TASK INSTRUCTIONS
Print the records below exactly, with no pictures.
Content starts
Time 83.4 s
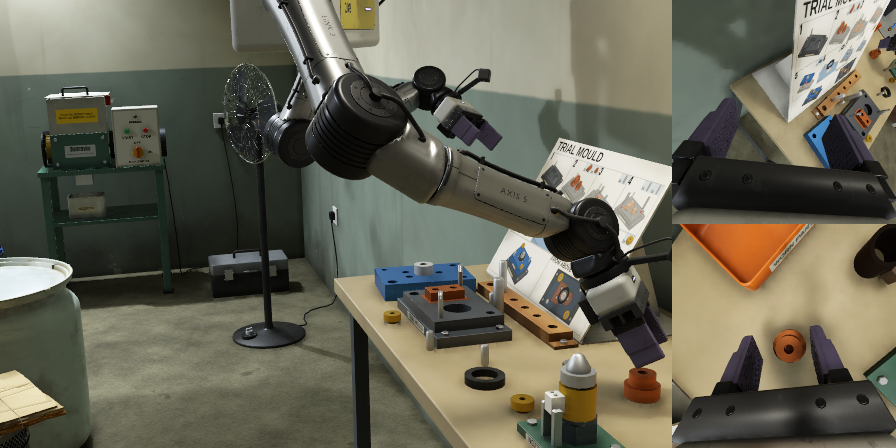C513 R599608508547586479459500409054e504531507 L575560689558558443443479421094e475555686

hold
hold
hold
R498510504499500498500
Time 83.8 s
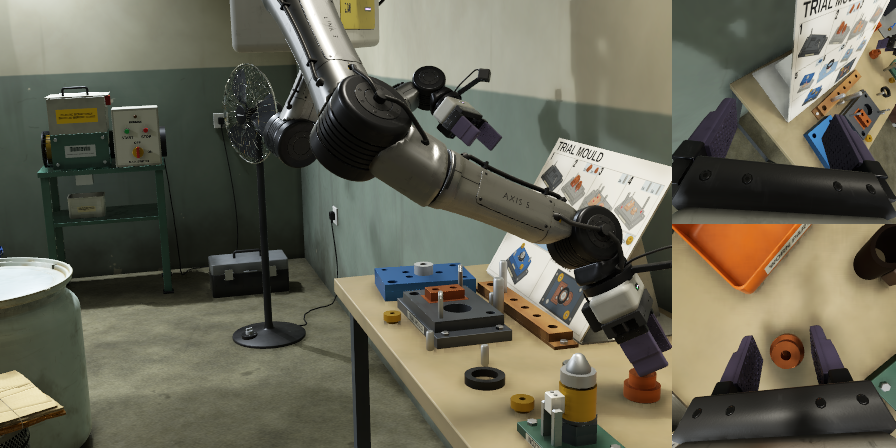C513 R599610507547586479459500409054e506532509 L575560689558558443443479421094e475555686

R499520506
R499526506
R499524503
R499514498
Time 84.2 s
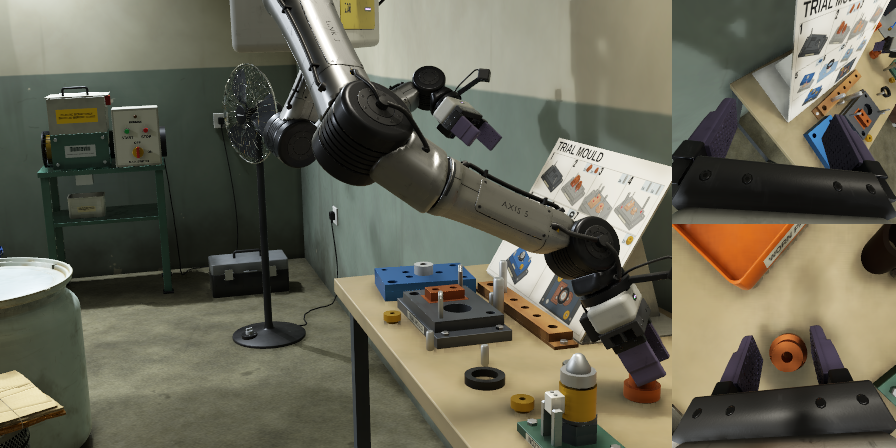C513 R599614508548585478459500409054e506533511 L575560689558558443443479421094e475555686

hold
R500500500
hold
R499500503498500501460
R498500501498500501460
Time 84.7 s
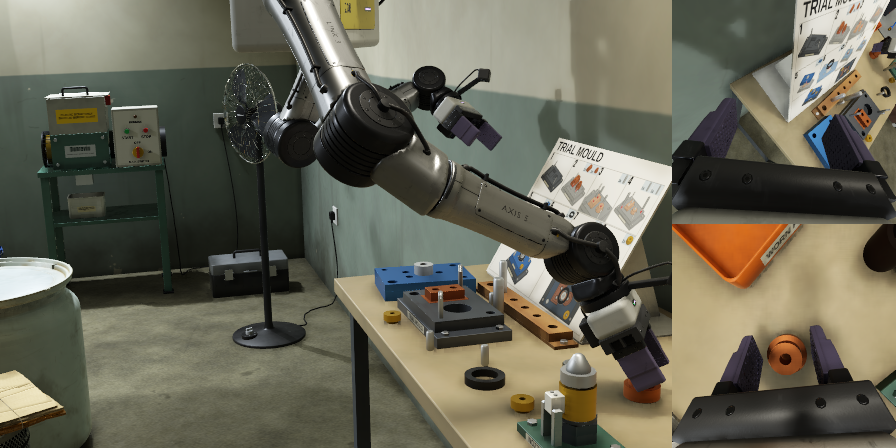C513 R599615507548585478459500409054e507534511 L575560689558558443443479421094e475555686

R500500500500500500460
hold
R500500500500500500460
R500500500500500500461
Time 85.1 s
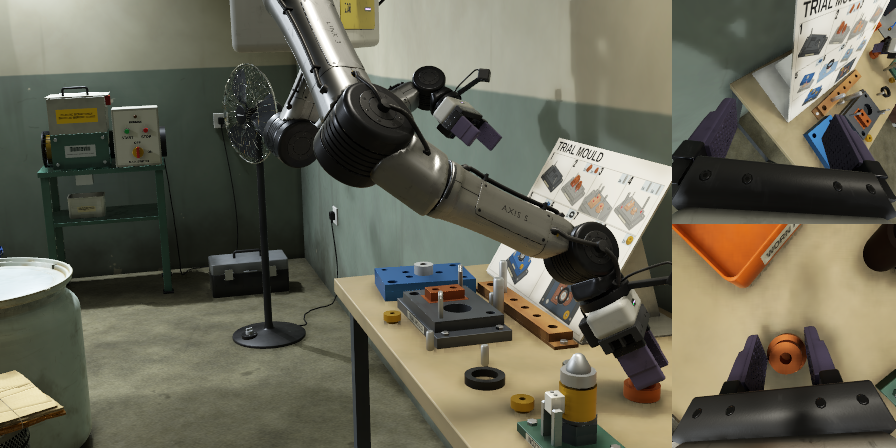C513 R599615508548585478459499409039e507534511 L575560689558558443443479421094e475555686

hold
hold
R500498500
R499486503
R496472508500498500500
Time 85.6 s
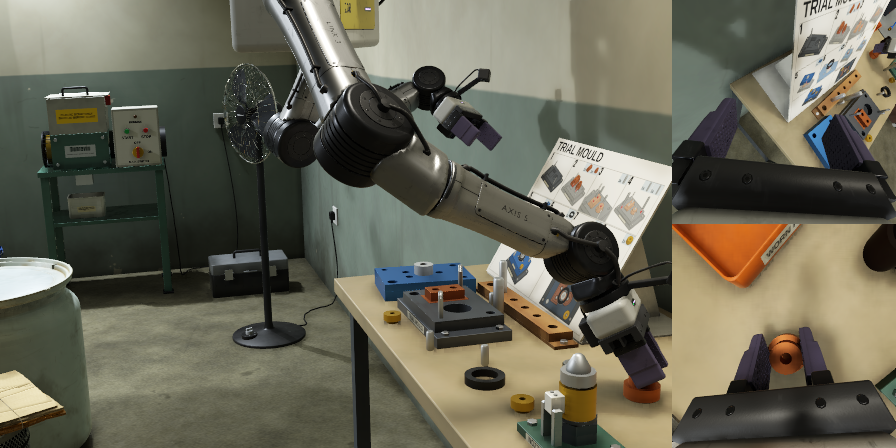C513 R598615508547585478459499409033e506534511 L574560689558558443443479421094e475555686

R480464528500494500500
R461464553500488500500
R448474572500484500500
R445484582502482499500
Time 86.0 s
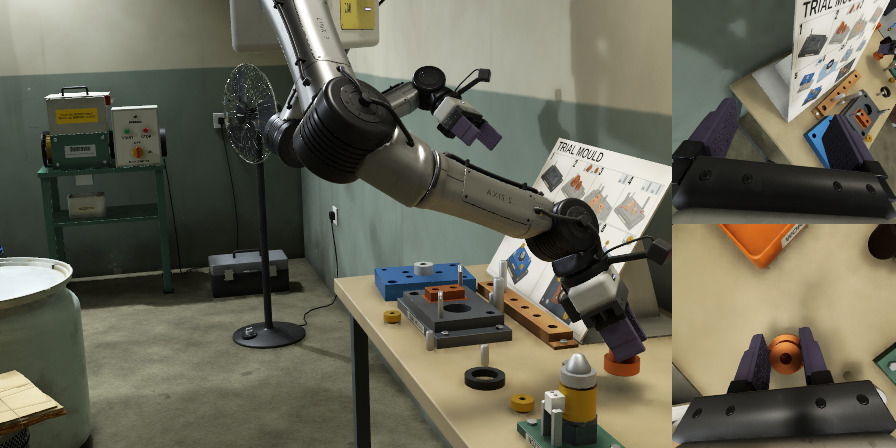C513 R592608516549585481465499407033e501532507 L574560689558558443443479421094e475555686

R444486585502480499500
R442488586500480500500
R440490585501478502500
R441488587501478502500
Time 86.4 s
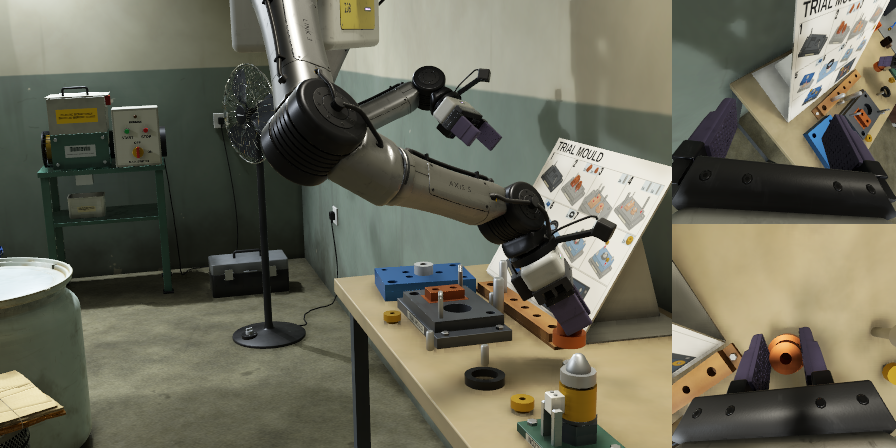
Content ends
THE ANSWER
Time 83.4 s
C513 R599608508547586479459500409054e504531507 L575560689558558443443479421094e475555686

hold
hold
hold
R498510504499500498500
Time 83.8 s
C513 R599610507547586479459500409054e506532509 L575560689558558443443479421094e475555686

R499520506
R499526506
R499524503
R499514498
Time 84.2 s
C513 R599614508548585478459500409054e506533511 L575560689558558443443479421094e475555686

hold
R500500500
hold
R499500503498500501460
R498500501498500501460
Time 84.7 s
C513 R599615507548585478459500409054e507534511 L575560689558558443443479421094e475555686

R500500500500500500460
hold
R500500500500500500460
R500500500500500500461
Time 85.1 s
C513 R599615508548585478459499409039e507534511 L575560689558558443443479421094e475555686

hold
hold
R500498500
R499486503
R496472508500498500500
Time 85.6 s
C513 R598615508547585478459499409033e506534511 L574560689558558443443479421094e475555686

R480464528500494500500
R461464553500488500500
R448474572500484500500
R445484582502482499500
Time 86.0 s
C513 R592608516549585481465499407033e501532507 L574560689558558443443479421094e475555686

R444486585502480499500
R442488586500480500500
R440490585501478502500
R441488587501478502500
Time 86.4 s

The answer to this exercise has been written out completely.